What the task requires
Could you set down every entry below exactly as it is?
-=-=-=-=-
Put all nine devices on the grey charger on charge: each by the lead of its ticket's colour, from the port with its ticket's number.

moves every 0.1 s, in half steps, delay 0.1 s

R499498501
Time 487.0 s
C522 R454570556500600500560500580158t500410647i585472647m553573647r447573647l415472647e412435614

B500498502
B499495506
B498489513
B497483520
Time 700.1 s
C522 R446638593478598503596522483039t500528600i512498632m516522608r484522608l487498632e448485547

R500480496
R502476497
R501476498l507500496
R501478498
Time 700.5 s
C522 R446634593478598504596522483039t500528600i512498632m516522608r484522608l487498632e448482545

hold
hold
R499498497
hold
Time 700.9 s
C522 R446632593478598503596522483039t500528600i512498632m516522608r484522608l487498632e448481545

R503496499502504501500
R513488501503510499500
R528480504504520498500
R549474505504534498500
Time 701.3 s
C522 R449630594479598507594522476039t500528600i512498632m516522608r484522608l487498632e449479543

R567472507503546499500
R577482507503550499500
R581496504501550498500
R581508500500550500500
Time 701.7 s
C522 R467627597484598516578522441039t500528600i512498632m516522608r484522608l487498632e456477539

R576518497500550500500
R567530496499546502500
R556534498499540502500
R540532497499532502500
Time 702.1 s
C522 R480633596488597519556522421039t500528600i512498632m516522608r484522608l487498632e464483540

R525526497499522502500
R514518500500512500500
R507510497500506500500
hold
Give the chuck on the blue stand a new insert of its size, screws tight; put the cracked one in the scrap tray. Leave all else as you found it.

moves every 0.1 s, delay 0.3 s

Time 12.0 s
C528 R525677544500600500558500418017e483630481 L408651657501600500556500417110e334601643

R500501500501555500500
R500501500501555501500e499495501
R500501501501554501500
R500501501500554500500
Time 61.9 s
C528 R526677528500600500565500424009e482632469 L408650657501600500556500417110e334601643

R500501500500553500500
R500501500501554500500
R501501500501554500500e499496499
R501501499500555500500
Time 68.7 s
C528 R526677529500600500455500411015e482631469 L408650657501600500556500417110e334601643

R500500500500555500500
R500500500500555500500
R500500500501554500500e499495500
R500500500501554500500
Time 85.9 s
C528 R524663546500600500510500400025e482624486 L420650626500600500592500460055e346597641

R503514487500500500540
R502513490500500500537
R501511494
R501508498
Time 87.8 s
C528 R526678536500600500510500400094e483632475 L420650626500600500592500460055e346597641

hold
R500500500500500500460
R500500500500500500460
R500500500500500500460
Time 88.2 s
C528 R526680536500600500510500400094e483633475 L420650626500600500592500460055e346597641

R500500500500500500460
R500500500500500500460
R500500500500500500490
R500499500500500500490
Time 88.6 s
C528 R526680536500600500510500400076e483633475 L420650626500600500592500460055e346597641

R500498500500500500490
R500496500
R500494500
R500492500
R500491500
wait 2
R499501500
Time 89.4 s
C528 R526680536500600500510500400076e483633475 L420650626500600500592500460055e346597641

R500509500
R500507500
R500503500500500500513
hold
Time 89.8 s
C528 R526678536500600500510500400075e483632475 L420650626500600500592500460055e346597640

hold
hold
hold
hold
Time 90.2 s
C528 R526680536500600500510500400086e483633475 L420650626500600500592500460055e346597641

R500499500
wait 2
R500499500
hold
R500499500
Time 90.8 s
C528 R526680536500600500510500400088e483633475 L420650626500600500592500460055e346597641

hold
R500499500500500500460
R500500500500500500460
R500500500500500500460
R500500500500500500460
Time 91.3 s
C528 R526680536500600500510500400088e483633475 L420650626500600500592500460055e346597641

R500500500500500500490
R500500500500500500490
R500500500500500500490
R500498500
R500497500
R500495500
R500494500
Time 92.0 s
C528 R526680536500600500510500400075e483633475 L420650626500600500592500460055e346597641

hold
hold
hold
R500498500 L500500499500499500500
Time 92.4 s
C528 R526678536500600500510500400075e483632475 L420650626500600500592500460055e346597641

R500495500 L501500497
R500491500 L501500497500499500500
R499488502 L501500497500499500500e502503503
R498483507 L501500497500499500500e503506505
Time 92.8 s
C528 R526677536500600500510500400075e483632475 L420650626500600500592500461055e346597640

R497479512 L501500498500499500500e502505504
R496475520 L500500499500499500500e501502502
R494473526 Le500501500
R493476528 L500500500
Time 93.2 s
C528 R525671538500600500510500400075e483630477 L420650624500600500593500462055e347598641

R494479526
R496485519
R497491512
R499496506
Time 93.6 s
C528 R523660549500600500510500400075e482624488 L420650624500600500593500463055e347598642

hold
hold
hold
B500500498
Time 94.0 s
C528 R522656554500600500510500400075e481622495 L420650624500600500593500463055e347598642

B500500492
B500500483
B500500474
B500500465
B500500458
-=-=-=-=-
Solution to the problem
Put all nine devices on the grey charger on charge: each by the lead of its ticket's colour, from the port with its ticket's number.

moves every 0.1 s, in half steps, delay 0.1 s

R499498501
Time 487.0 s
C522 R454570556500600500560500580158t500410647i585472647m553573647r447573647l415472647e412435614

B500498502
B499495506
B498489513
B497483520
Time 700.1 s
C522 R446638593478598503596522483039t500528600i512498632m516522608r484522608l487498632e448485547

R500480496
R502476497
R501476498l507500496
R501478498
Time 700.5 s
C522 R446634593478598504596522483039t500528600i512498632m516522608r484522608l487498632e448482545

hold
hold
R499498497
hold
Time 700.9 s
C522 R446632593478598503596522483039t500528600i512498632m516522608r484522608l487498632e448481545

R503496499502504501500
R513488501503510499500
R528480504504520498500
R549474505504534498500
Time 701.3 s
C522 R449630594479598507594522476039t500528600i512498632m516522608r484522608l487498632e449479543

R567472507503546499500
R577482507503550499500
R581496504501550498500
R581508500500550500500
Time 701.7 s
C522 R467627597484598516578522441039t500528600i512498632m516522608r484522608l487498632e456477539

R576518497500550500500
R567530496499546502500
R556534498499540502500
R540532497499532502500
Time 702.1 s
C522 R480633596488597519556522421039t500528600i512498632m516522608r484522608l487498632e464483540

R525526497499522502500
R514518500500512500500
R507510497500506500500
hold
Give the chuck on the blue stand a new insert of its size, screws tight; put the cracked one in the scrap tray. Leave all else as you found it.

moves every 0.1 s, delay 0.3 s

Time 12.0 s
C528 R525677544500600500558500418017e483630481 L408651657501600500556500417110e334601643

R500501500501555500500
R500501500501555501500e499495501
R500501501501554501500
R500501501500554500500
Time 61.9 s
C528 R526677528500600500565500424009e482632469 L408650657501600500556500417110e334601643

R500501500500553500500
R500501500501554500500
R501501500501554500500e499496499
R501501499500555500500
Time 68.7 s
C528 R526677529500600500455500411015e482631469 L408650657501600500556500417110e334601643

R500500500500555500500
R500500500500555500500
R500500500501554500500e499495500
R500500500501554500500
Time 85.9 s
C528 R524663546500600500510500400025e482624486 L420650626500600500592500460055e346597641

R503514487500500500540
R502513490500500500537
R501511494
R501508498
Time 87.8 s
C528 R526678536500600500510500400094e483632475 L420650626500600500592500460055e346597641

hold
R500500500500500500460
R500500500500500500460
R500500500500500500460
Time 88.2 s
C528 R526680536500600500510500400094e483633475 L420650626500600500592500460055e346597641

R500500500500500500460
R500500500500500500460
R500500500500500500490
R500499500500500500490
Time 88.6 s
C528 R526680536500600500510500400076e483633475 L420650626500600500592500460055e346597641

R500498500500500500490
R500496500
R500494500
R500492500
R500491500
wait 2
R499501500
Time 89.4 s
C528 R526680536500600500510500400076e483633475 L420650626500600500592500460055e346597641

R500509500
R500507500
R500503500500500500513
hold
Time 89.8 s
C528 R526678536500600500510500400075e483632475 L420650626500600500592500460055e346597640

hold
hold
hold
hold
Time 90.2 s
C528 R526680536500600500510500400086e483633475 L420650626500600500592500460055e346597641

R500499500
wait 2
R500499500
hold
R500499500
Time 90.8 s
C528 R526680536500600500510500400088e483633475 L420650626500600500592500460055e346597641

hold
R500499500500500500460
R500500500500500500460
R500500500500500500460
R500500500500500500460
Time 91.3 s
C528 R526680536500600500510500400088e483633475 L420650626500600500592500460055e346597641

R500500500500500500490
R500500500500500500490
R500500500500500500490
R500498500
R500497500
R500495500
R500494500
Time 92.0 s
C528 R526680536500600500510500400075e483633475 L420650626500600500592500460055e346597641

hold
hold
hold
R500498500 L500500499500499500500
Time 92.4 s
C528 R526678536500600500510500400075e483632475 L420650626500600500592500460055e346597641

R500495500 L501500497
R500491500 L501500497500499500500
R499488502 L501500497500499500500e502503503
R498483507 L501500497500499500500e503506505
Time 92.8 s
C528 R526677536500600500510500400075e483632475 L420650626500600500592500461055e346597640

R497479512 L501500498500499500500e502505504
R496475520 L500500499500499500500e501502502
R494473526 Le500501500
R493476528 L500500500
Time 93.2 s
C528 R525671538500600500510500400075e483630477 L420650624500600500593500462055e347598641

R494479526
R496485519
R497491512
R499496506
Time 93.6 s
C528 R523660549500600500510500400075e482624488 L420650624500600500593500463055e347598642

hold
hold
hold
B500500498
Time 94.0 s
C528 R522656554500600500510500400075e481622495 L420650624500600500593500463055e347598642

B500500492
B500500483
B500500474
B500500465
B500500458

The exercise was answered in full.